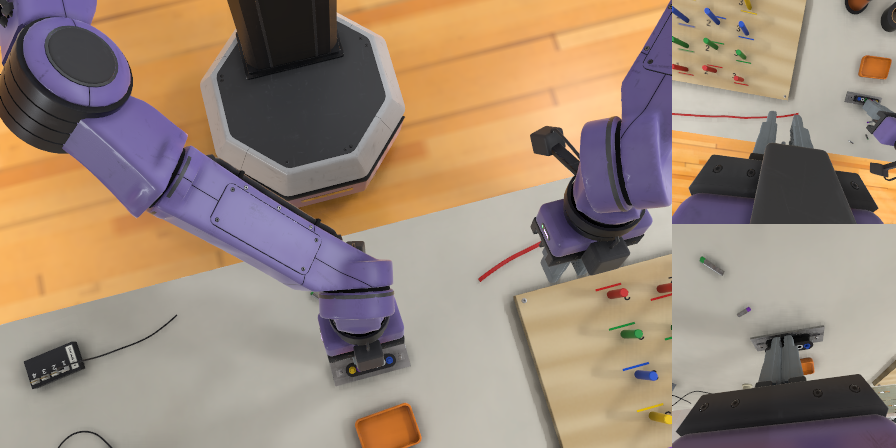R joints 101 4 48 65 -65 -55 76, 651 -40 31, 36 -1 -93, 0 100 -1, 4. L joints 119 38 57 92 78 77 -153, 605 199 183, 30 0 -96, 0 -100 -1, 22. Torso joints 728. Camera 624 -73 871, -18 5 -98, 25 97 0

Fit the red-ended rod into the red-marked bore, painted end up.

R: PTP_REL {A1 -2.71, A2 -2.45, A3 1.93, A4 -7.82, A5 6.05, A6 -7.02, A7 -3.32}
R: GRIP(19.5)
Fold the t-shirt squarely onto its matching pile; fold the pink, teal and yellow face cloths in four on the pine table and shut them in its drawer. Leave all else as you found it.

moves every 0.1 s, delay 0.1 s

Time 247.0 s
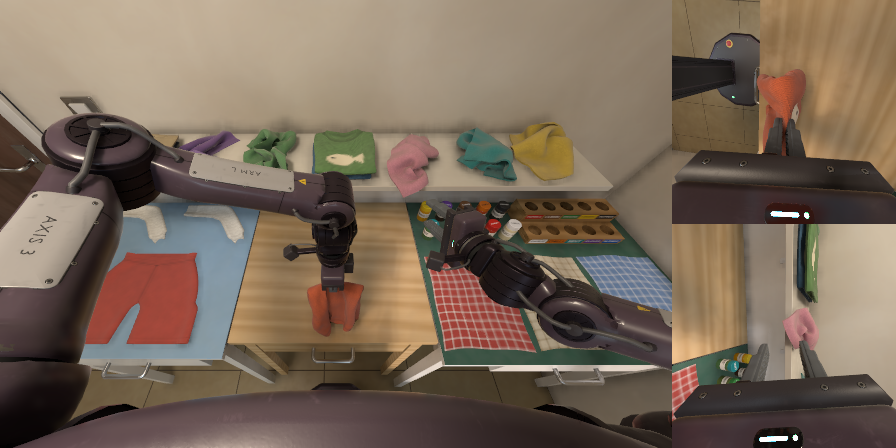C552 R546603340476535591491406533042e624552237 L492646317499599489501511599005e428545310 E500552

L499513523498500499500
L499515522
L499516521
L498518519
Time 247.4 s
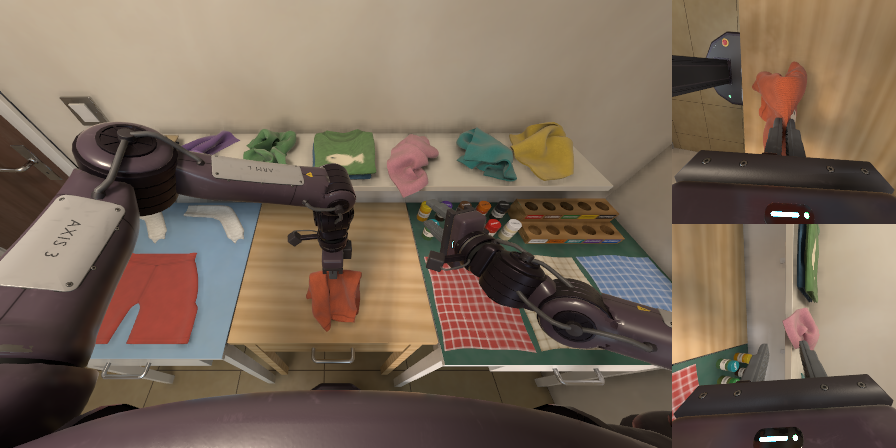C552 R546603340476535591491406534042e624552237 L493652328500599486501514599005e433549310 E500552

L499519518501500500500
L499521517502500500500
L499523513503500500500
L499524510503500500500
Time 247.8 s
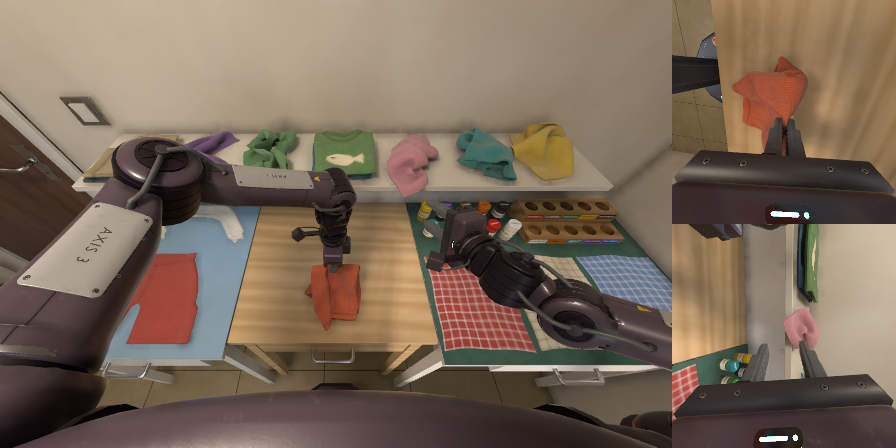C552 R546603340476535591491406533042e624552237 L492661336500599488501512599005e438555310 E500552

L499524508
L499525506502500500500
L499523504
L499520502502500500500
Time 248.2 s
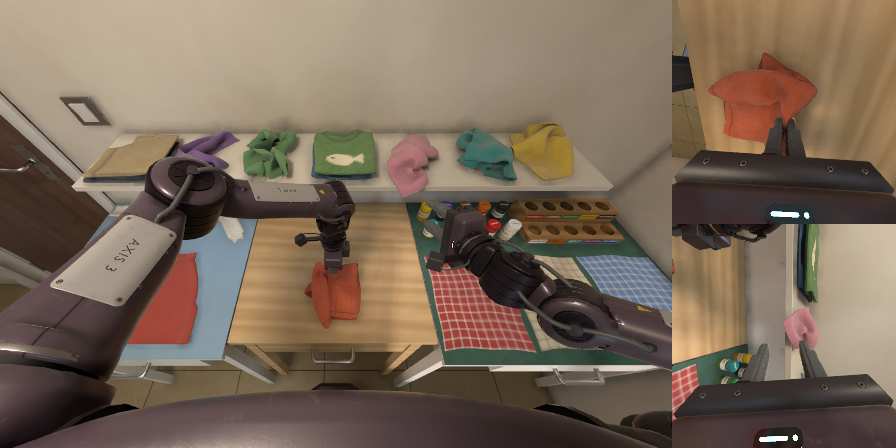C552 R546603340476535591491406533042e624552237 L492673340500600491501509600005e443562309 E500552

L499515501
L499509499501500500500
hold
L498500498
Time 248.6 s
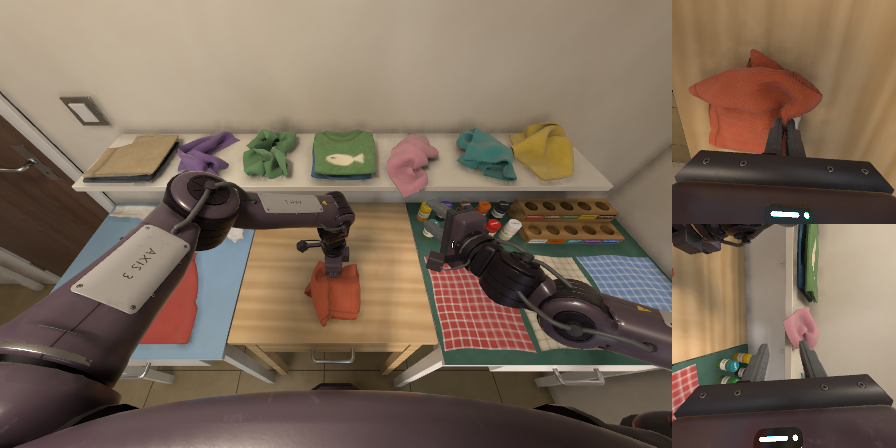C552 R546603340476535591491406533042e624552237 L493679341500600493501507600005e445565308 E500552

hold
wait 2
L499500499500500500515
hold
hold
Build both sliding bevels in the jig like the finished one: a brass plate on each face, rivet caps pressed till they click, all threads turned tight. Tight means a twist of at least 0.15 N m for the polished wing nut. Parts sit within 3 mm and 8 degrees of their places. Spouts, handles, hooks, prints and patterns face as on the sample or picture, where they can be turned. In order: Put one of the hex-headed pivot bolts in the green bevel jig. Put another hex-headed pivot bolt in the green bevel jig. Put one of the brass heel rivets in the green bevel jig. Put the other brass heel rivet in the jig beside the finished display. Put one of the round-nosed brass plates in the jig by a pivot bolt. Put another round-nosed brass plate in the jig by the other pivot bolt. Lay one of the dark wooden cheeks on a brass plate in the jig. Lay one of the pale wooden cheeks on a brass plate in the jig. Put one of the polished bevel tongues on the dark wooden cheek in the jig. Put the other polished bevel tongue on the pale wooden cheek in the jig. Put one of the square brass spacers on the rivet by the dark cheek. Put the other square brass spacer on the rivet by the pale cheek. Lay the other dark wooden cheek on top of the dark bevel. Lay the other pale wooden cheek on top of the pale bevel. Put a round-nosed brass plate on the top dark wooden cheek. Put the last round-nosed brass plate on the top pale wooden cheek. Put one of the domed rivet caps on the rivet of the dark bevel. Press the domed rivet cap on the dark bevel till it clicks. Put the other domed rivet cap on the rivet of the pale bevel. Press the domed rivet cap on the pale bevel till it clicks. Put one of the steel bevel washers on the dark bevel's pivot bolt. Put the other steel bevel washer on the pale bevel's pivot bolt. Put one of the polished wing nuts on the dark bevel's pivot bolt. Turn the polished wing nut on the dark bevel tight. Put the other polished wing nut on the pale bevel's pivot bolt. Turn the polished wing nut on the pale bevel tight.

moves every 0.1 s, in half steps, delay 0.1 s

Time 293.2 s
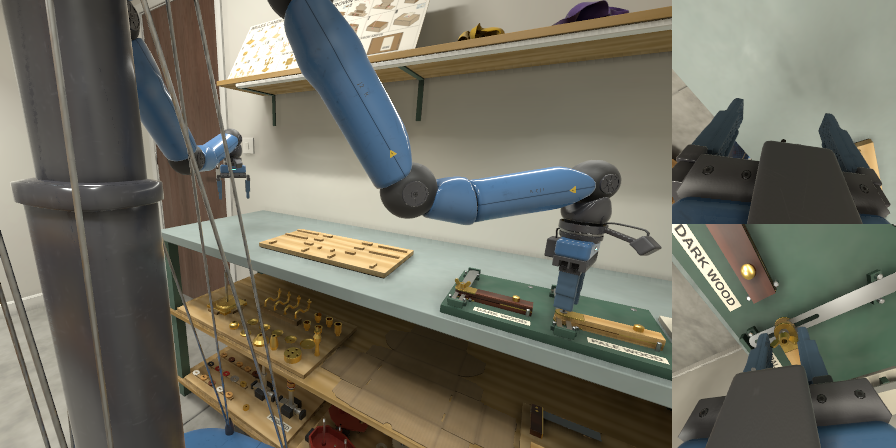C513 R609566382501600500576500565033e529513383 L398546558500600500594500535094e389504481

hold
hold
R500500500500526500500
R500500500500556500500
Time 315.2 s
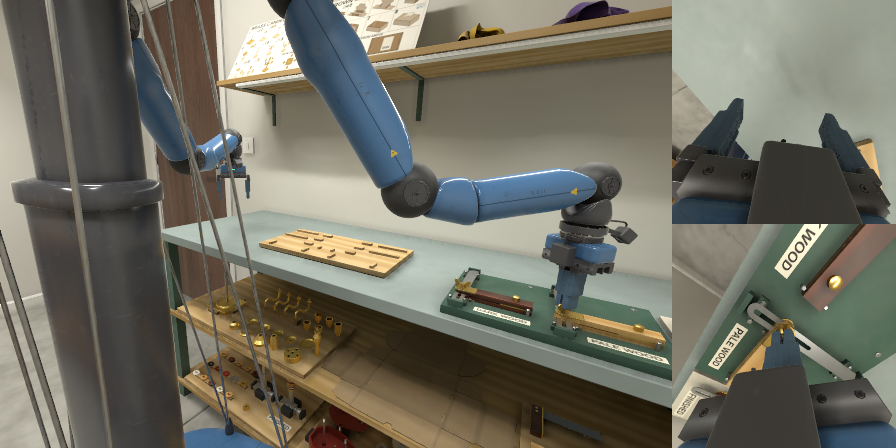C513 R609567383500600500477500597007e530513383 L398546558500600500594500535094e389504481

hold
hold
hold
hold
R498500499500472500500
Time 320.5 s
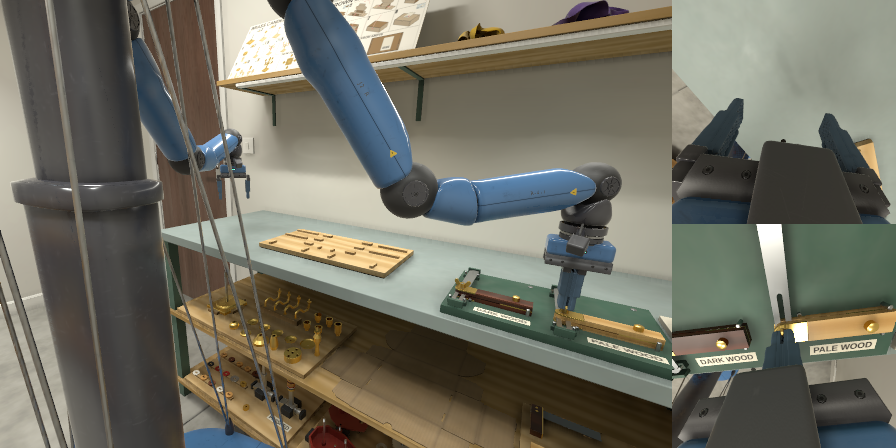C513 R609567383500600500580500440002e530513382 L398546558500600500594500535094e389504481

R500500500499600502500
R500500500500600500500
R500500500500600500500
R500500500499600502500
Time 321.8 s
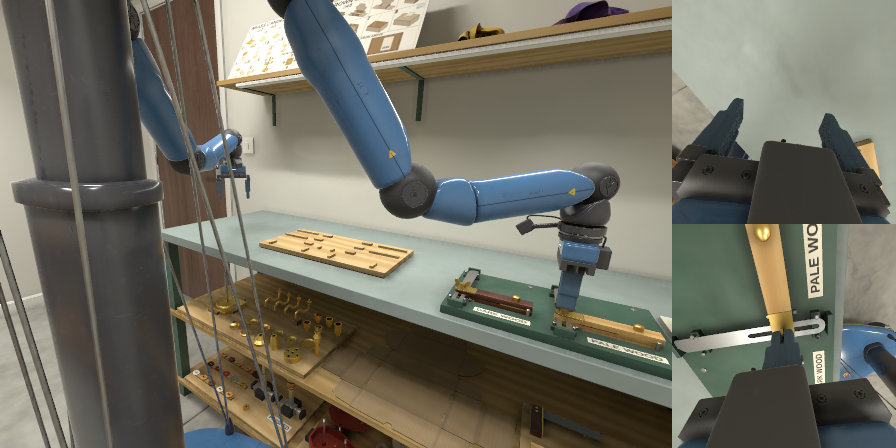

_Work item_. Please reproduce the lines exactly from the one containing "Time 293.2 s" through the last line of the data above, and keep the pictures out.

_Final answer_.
Time 293.2 s
C513 R609566382501600500576500565033e529513383 L398546558500600500594500535094e389504481

hold
hold
R500500500500526500500
R500500500500556500500
Time 315.2 s
C513 R609567383500600500477500597007e530513383 L398546558500600500594500535094e389504481

hold
hold
hold
hold
R498500499500472500500
Time 320.5 s
C513 R609567383500600500580500440002e530513382 L398546558500600500594500535094e389504481

R500500500499600502500
R500500500500600500500
R500500500500600500500
R500500500499600502500
Time 321.8 s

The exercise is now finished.